With the 0.06 figure we can also return to the Fed balance sheet. My understanding of current reinvestment policy is reinvesting all maturing bonds into newly issued bonds in proportions that the Treasury is offering the new bonds. There are also coupons that need to be reinvested. This means we have 230b maturing in 2017, 500b in 2018, and exponentially declining to 60b a year in 2024. It’s hard to imagine them letting policy run as it is because they would then suck up good chunk of duration supply. What happens if they decide not to reinvest 500b? If they change nothing, they will could possibly crush yields. If they cut reinvestments in half this will keep duration free float for private sector about unchanged but would increase net free float by around half. If they stop reinvesting at all, this increases free float twice and also net supply, so yields could explode, but it’s tricky to say by how much. Does 0.06 bps apply to 500b of foregone investments for 500*0.06 = 30 bps permanent upward shift? This seems too small. Do we use the 0.7 bps figure on 250b of foregone demand (versus this year) for 175 bps yield jump that over time gets down to 250*0.66 = 15bps permanent shift?

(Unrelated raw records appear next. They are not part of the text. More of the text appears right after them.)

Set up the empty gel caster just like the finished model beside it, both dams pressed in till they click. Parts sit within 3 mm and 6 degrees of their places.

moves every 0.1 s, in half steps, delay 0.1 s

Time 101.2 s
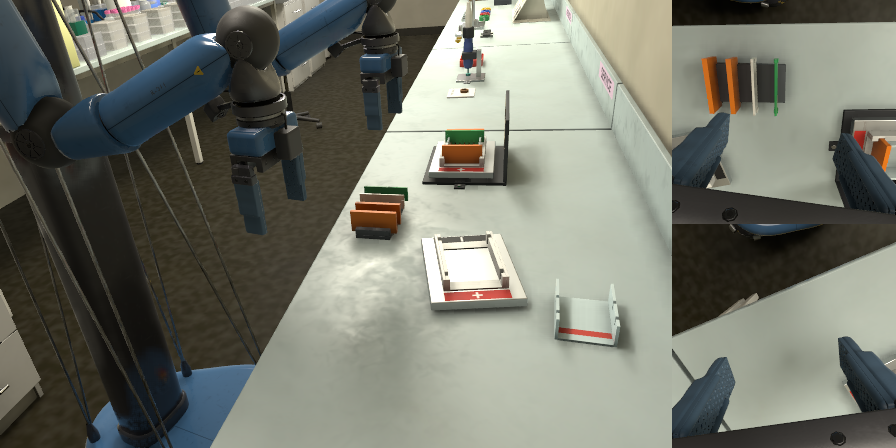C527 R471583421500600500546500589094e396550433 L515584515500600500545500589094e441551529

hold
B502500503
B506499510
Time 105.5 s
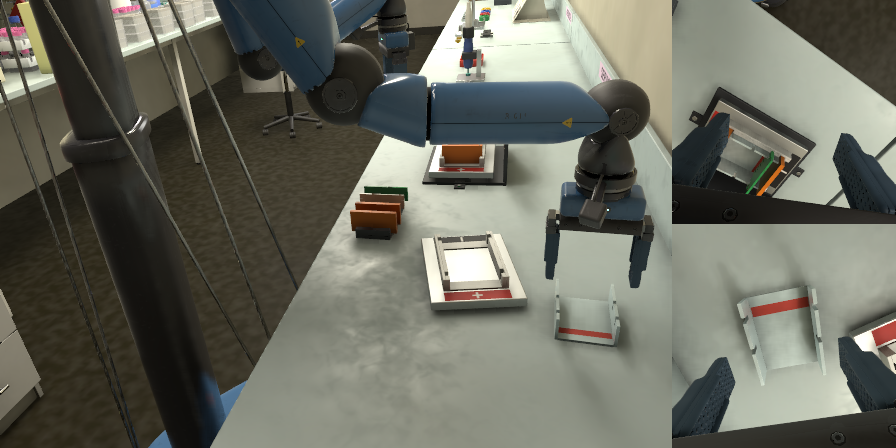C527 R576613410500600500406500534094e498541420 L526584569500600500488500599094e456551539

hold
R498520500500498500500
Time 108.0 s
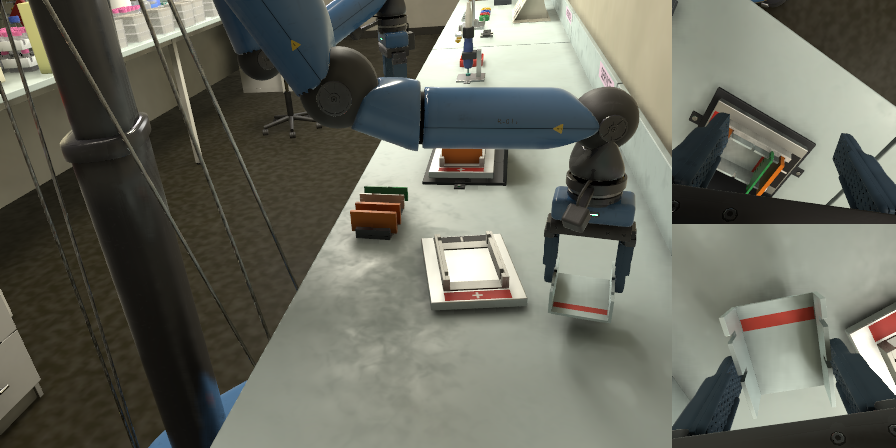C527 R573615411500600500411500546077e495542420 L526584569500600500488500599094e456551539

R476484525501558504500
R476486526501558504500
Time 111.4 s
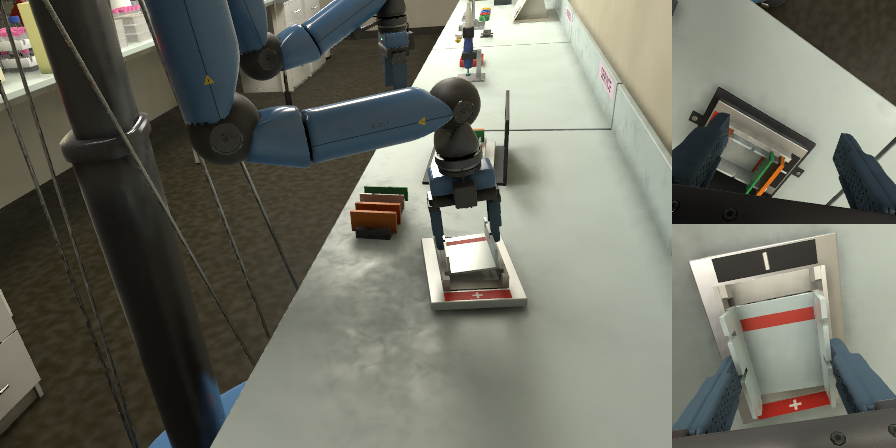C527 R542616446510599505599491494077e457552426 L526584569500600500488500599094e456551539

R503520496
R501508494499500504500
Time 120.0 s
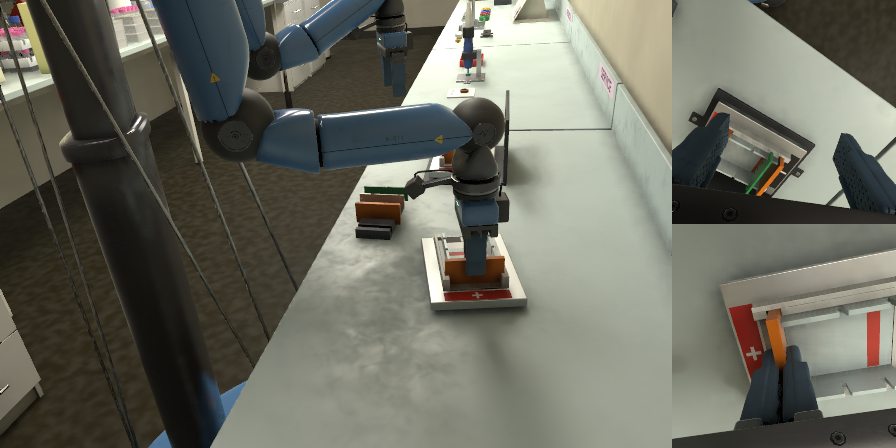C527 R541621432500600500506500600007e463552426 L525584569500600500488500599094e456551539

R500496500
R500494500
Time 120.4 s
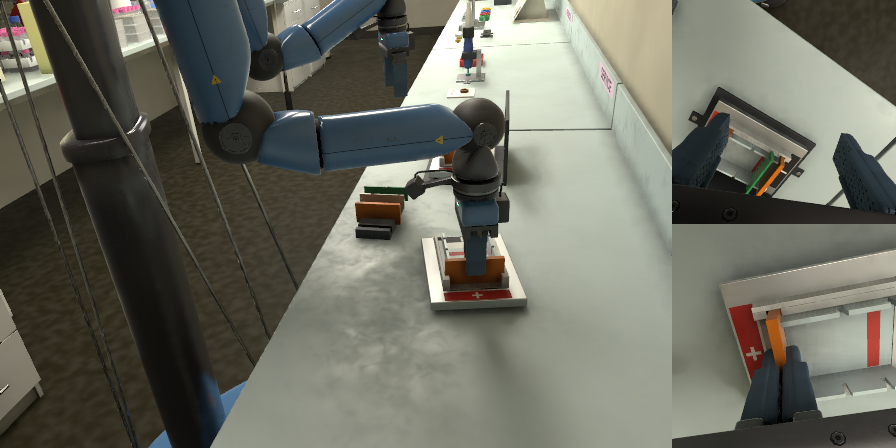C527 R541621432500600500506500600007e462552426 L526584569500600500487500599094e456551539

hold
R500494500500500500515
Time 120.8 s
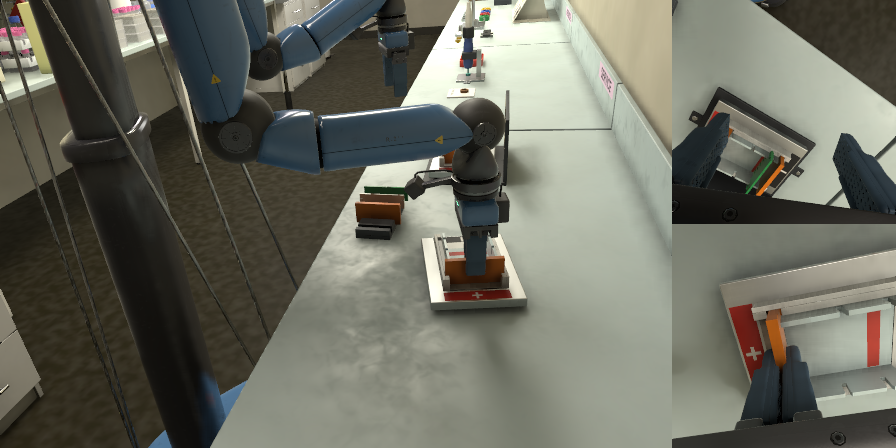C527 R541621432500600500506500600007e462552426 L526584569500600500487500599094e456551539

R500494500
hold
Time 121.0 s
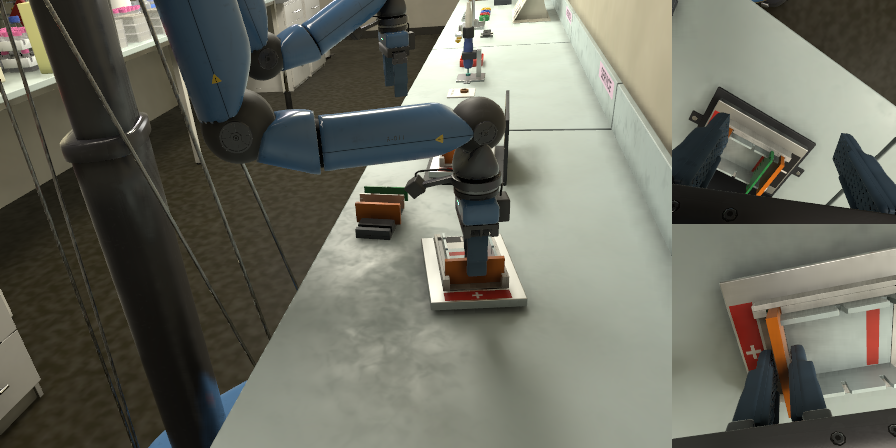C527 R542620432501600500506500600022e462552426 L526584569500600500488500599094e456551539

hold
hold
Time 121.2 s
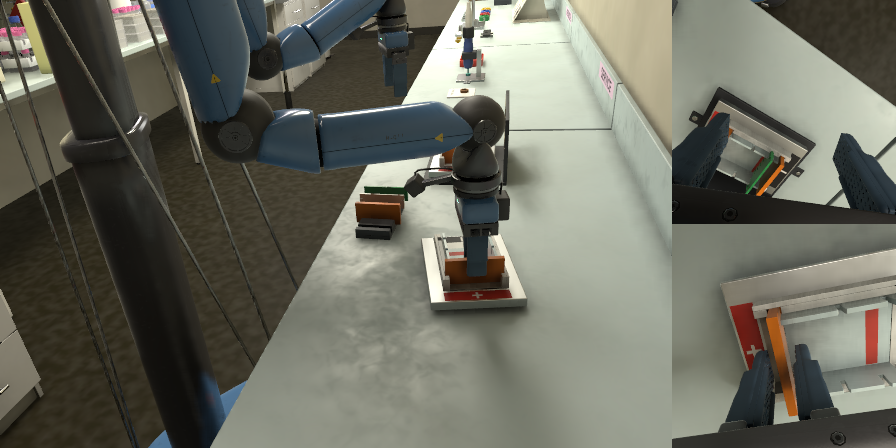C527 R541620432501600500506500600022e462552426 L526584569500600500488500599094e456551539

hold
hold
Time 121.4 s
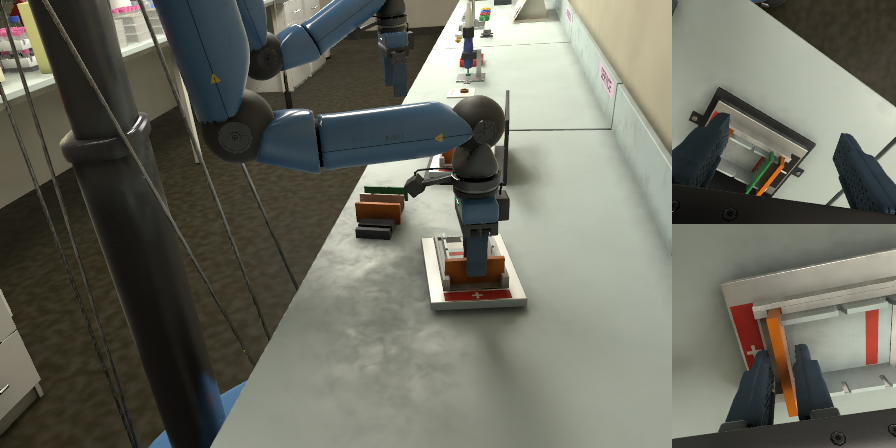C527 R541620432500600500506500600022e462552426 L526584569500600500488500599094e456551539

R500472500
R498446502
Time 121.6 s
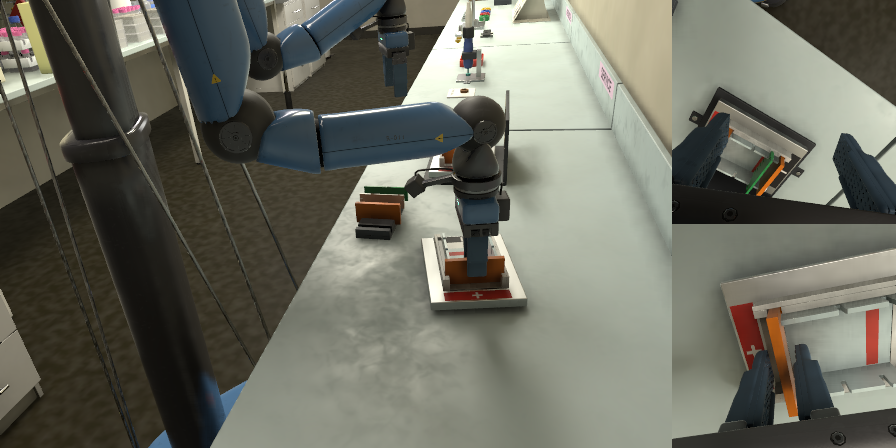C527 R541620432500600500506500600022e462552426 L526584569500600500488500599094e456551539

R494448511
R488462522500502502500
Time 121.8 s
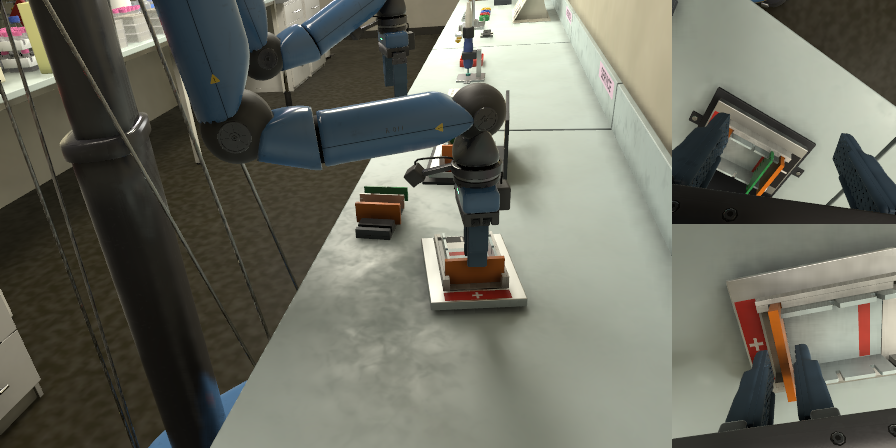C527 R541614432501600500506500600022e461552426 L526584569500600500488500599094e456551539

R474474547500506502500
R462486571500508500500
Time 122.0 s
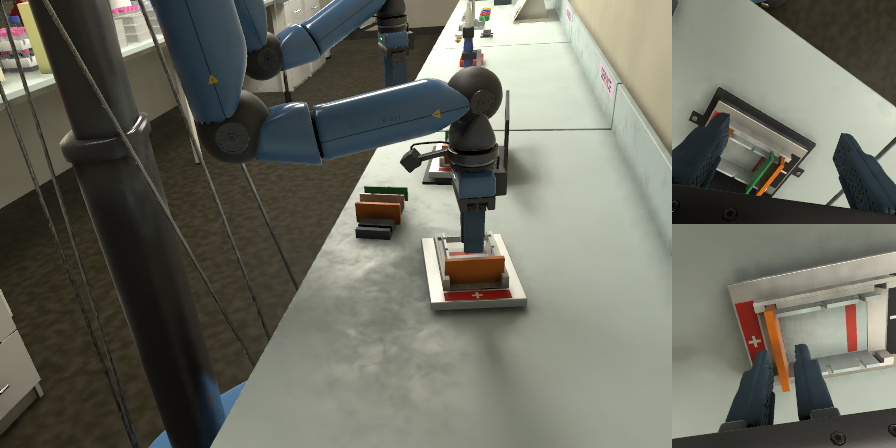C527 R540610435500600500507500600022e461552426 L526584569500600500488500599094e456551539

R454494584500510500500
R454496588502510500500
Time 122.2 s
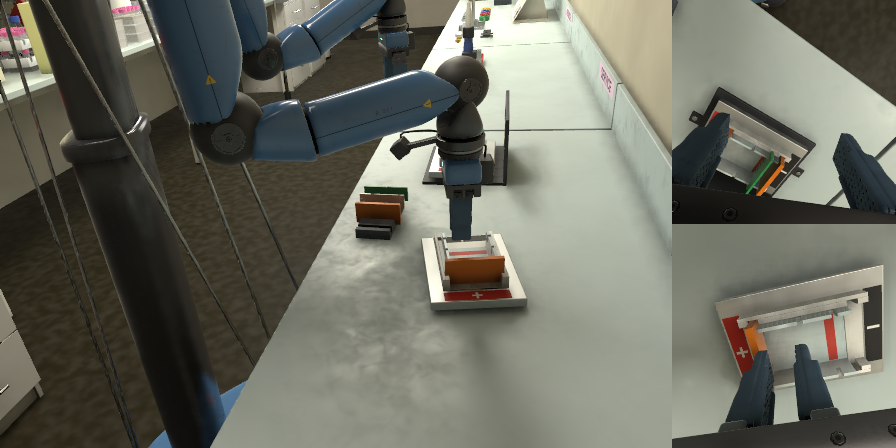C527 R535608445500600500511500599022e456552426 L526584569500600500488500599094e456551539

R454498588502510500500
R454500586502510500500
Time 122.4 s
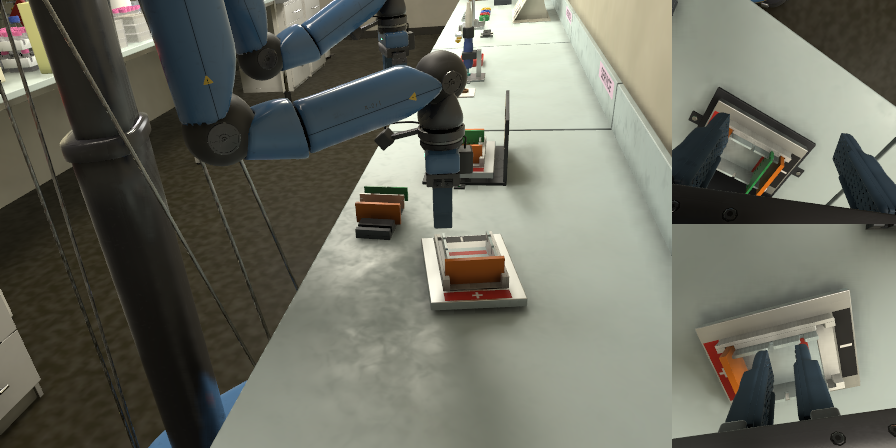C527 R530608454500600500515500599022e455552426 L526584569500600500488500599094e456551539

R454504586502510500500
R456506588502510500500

I am worried to find myself on the same side with zerohedge, but they ran a story about Fed reinvesting purchases going up from about zero in 2015 to over two hundred billion in 2016. Yields did not go down in 2016, so this begs question where the yields would have been had the Fed not sucked the duration supply up. SOME holdings analysis suggests that purchases did amount to 200b in 2016: 2y 16%, 3y 16%, 5y 27%, 7y 22%, 10y 11%, 30y 7%, average maturity of around 7. This looks slightly skewed to short maturities versus gross issuance numbers from SIFMA but I did quite sloppy calculations, so probably they do reinvest proportionally to gross issue. An interesting observation is that average maturity of net issue has slowly over years gone up to around 13 years in 2017 but expected to increase to 18 years in 2018, so there will be more duration on offer for Fed should they decide to keep reinvesting.
It would also be interesting to pinpoint change in Fed buying to yield curve. I’d expect that Fed purchases matter the most for sectors where gross issue share is the largest relative to net issue share. This is so because the Fed would be overweight securities that are under-offered in the market. A chart below suggests that Fed allocation to 30y bond was <6% even though issue of 30y bonds accounted for 30% of net supply increase. On the other extreme, Fed allocated lots to 5s and 7s even though they accounted for little of net supply. However, the academic papers also suggested that markets are more sensitive to net supply for longer-maturities (because there is more duration risk), and the guesstimate if taking almost all supply of 5s matters more to yields than slightly underbidding on 30s is kinda difficult.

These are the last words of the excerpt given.